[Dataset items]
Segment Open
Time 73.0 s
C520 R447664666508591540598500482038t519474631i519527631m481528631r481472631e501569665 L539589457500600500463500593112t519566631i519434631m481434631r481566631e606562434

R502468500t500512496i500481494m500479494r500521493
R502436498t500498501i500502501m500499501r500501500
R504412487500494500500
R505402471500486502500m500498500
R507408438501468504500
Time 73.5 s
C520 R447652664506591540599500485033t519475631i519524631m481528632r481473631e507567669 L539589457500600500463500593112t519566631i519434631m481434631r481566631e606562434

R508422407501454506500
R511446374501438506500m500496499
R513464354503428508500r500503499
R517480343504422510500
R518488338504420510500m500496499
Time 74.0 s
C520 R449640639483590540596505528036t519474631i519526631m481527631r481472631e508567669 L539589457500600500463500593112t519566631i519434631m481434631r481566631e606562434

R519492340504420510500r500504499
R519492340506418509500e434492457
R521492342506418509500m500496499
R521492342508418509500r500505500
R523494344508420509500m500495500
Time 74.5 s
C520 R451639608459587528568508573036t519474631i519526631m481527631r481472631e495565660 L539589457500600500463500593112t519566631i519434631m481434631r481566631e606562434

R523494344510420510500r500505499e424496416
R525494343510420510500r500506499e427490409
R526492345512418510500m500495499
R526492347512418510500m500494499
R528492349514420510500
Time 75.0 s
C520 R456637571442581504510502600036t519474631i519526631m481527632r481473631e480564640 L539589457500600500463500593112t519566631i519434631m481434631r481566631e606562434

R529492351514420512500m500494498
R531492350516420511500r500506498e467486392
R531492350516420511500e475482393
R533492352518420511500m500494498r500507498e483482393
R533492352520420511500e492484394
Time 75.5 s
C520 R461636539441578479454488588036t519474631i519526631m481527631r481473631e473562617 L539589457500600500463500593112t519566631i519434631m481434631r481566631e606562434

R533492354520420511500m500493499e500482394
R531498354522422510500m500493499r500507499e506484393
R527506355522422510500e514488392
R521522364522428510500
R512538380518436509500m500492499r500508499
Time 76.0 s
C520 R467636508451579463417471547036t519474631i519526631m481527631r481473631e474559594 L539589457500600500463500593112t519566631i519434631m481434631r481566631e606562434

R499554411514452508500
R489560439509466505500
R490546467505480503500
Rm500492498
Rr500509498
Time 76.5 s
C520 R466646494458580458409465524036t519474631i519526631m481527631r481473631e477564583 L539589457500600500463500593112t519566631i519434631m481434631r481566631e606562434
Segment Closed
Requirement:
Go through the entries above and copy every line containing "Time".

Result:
Time 73.0 s
Time 73.5 s
Time 74.0 s
Time 74.5 s
Time 75.0 s
Time 75.5 s
Time 76.0 s
Time 76.5 s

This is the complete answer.